With her debut album 13 Songs, Julie Feeney was a surprising but deserving winner of the inaugural Choice Music Prize. Her follow-up, the hauntingly beautiful pages was greeted with similar critical acclaim and cemented the singers stake as an Irish indie icon.
Ahead of the release of her third album Clocks, it seems fair to assume that Feeney might be feeling a bit of pressure, but surprisingly that doesn't seem to be the case.
“Bizzarely I was least afraid on this one. I just felt more honest on this one. The first two albums had the response that you said which has been great. Since the second album the live aspect has become a whole annal of itself” she says.
“That's where I have contact with people on a regular basis and see how they are responding. So based on that I wasn't as much thinking about what I needed to do to get the same response for this one because I just love it, I've been enjoying it so much”.
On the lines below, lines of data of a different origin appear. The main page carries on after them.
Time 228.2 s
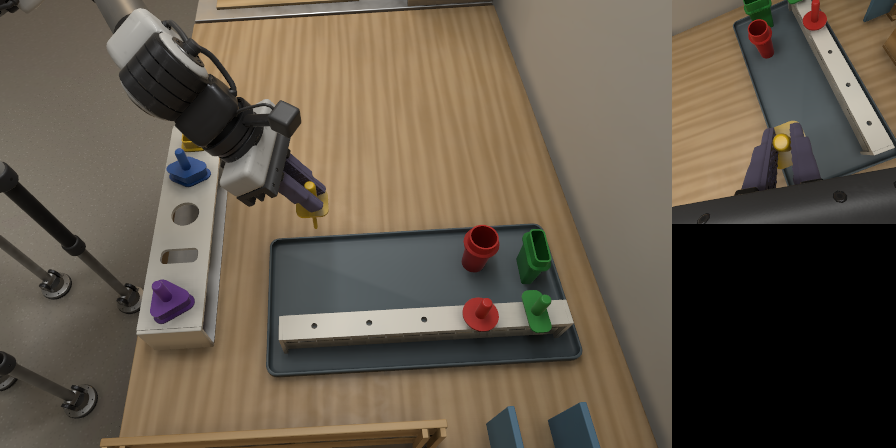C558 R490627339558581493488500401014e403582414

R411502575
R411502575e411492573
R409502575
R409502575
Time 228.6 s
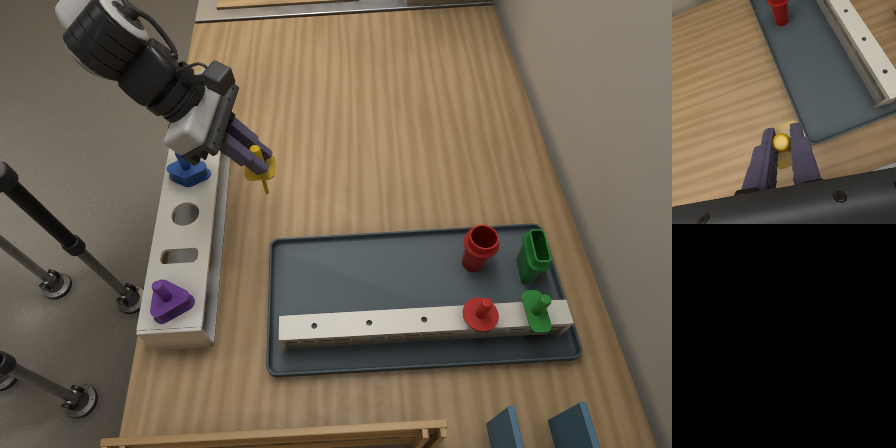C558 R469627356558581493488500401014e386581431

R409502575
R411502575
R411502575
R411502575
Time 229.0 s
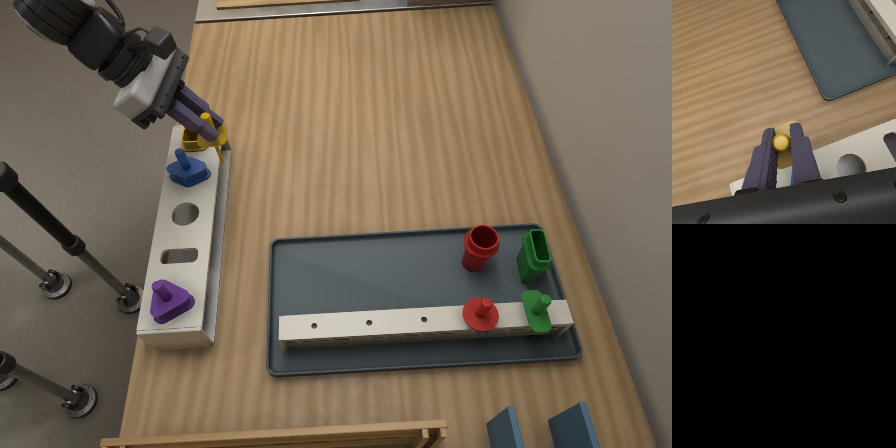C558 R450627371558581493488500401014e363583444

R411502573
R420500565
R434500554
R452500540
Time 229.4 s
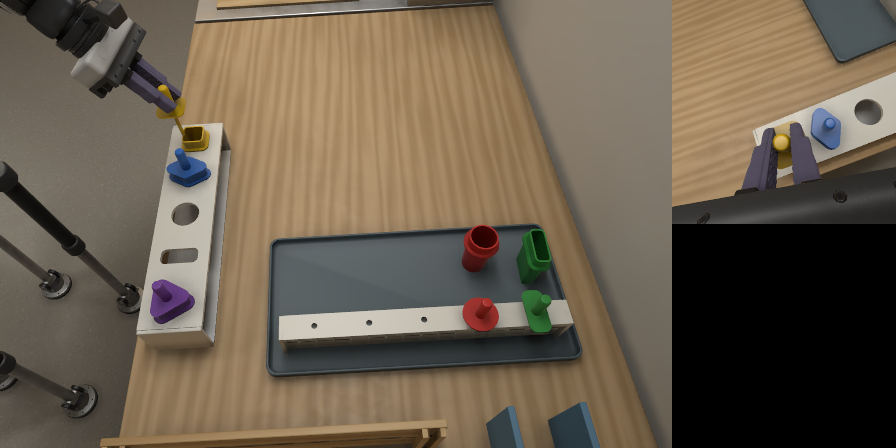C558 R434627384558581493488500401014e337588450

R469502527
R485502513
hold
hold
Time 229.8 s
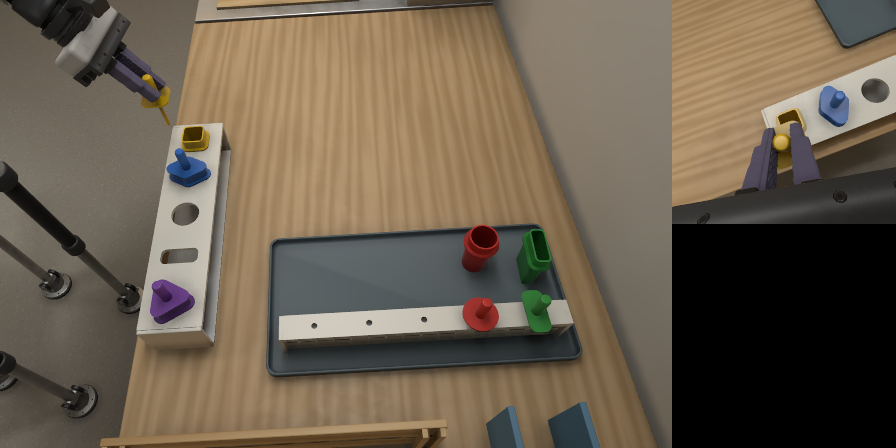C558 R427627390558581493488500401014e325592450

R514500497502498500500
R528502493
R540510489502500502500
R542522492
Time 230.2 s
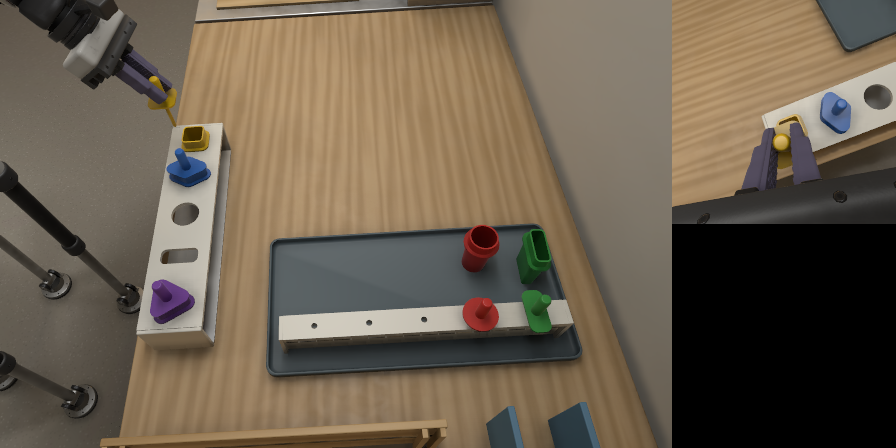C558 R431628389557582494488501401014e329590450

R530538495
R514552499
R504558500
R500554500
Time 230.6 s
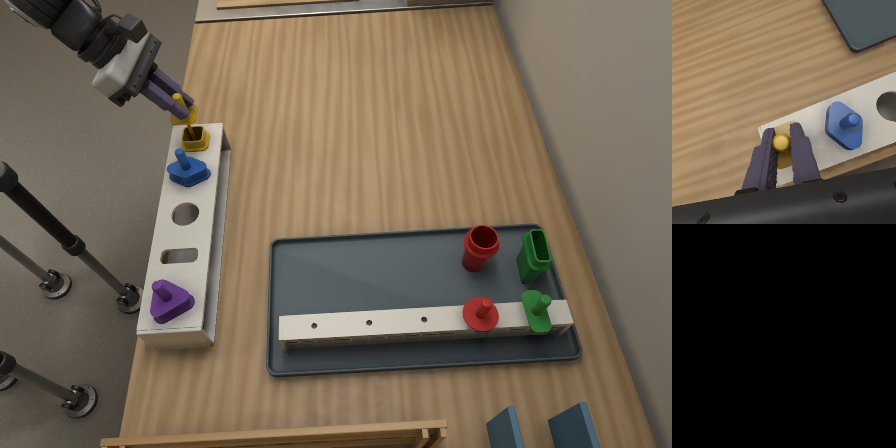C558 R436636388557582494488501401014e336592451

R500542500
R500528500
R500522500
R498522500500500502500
And as she lets the response from her live shows inform her new record, Feeney has also been working on improving her live performance, taking inspiration from her myriad of other interests.
“The wonderful thing about doing music is that it's constantly changing, it's evolving all the time. For the first album I performed live fine, but I don't think I was particularly amazing. I used to do other live things like contemporary dance and alternative theatre”.
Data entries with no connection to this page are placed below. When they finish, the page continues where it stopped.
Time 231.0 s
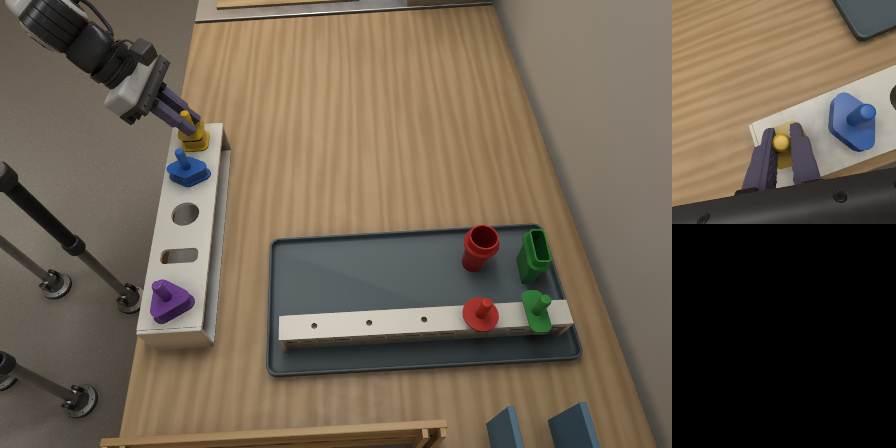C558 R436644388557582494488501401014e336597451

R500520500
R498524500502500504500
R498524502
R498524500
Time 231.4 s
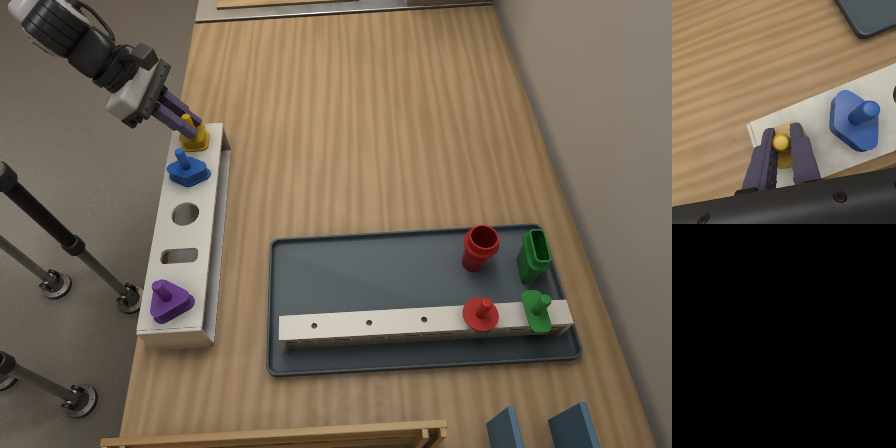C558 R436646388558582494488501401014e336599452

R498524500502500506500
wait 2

“Then I realised 'Hang on, why do you have all these things in boxes? Just go out and perform and be all the things you are all in one'. It's more about that it just changes and you've got to change with it and in that way you develop”.
For her upcoming tour in support of Clocks, Feeney has developed a hugely ambitious live project. Over ten consecutive nights she will be performing in ten different venues with ten locally based choirs.
“I love choral voices. I was a professional choral singer for five years. I worked a lot with orchestras but I hadn't as much gotten into choirs. So this was my chance and by God I've gotten into it now. We've found some really fantastic choirs and really great directors. Each of them are doing about seven or eight pieces. It's been a fantastic experience for me, you really get into the fabric of a town as well”.
Feeney says her latest album will touch on elements of her first two records, with new influences from her time spent in America. She also feels that this is her most emotionally honest and raw record to date.
“It's sort of a mixture of the two. There's a lot more naked feeling in it. I think the emotion is more bare. I've been less afraid to lay bare emotionally. Musically there's a much broader range of instruments. There's a slightly more Americana feel on some of them. That's because I was spending time in America, appreciating being from Galway. You appreciate where you're from more when you're away, especially in America where the Irish identity is such a complex thing”.